The Morphology-Density-Relation: Impact on the Satellite Fraction [GA]

In the past years several authors studied the abundance of satellites around galaxies in order to better estimate the halo masses of host galaxies. To investigate this connection, we analyze galaxies with $M_\mathrm{star}\geq\,10^{10}\,M_{\odot}$ from the hydrodynamical cosmological simulation Magneticum. We find that the satellite fraction of centrals is independent of their morphology. With the exception of very massive galaxies at low redshift, our results do not support the assumption that the dark matter (DM) haloes of spheroidal galaxies are significantly more massive than those of disc galaxies at fixed $M_\mathrm{star}$. We show that the density-morphology-relation starts to build up at $z\sim2$ and is independent of the star-formation properties of central galaxies. We conclude that environmental quenching is more important for satellites than for centrals.
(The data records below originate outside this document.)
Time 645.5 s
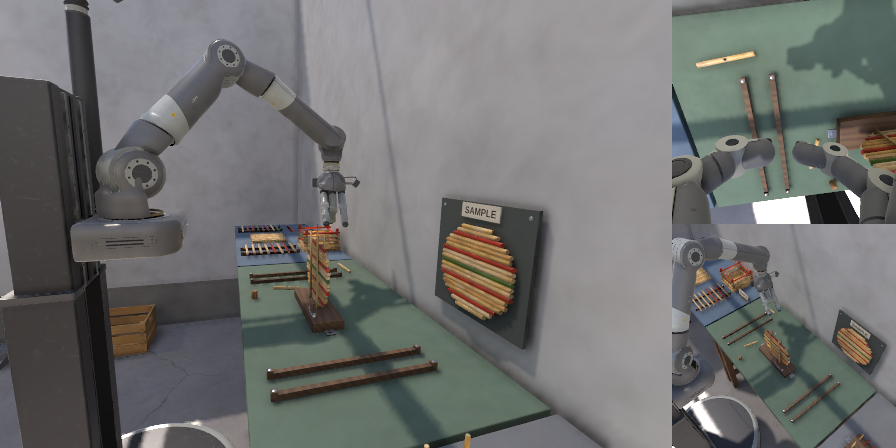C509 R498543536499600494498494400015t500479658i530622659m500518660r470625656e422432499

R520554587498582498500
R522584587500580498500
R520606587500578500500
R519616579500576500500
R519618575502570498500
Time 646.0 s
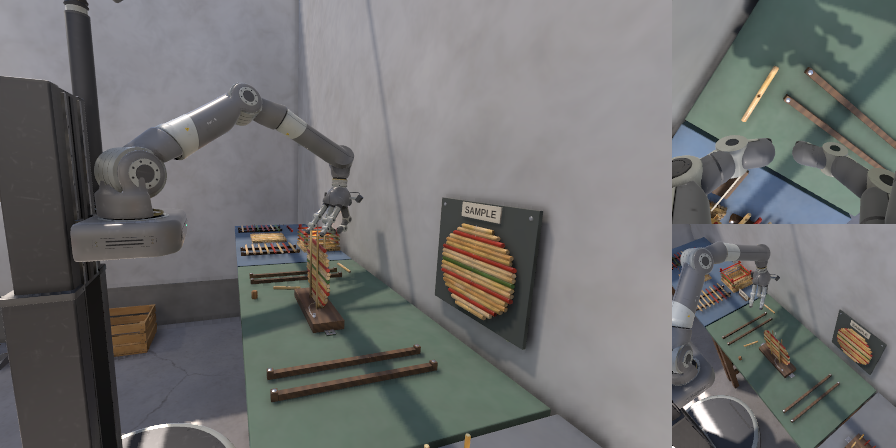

Our simulations indicate that conformity is already in place at $z=2$, where formation redshift and current star-formation rate (SFR) of central and satellite galaxies correlate. Centrals with low SFRs have formed earlier (at fixed $M_\mathrm{star}$) while centrals with high SFR formed later, with typical formation redshifts well in agreement with observations. However, we confirm the recent observations that the apparent number of satellites of spheroidal galaxies is significantly larger than for disc galaxies. This difference completely originates from the inclusion of companion galaxies, i.e. galaxies that do not sit in the potential minimum of a DM halo. Thus, due to the density-morphological-relation the number of satellites is not a good tracer for the halo mass, unless samples are restricted to the central galaxies of DM haloes.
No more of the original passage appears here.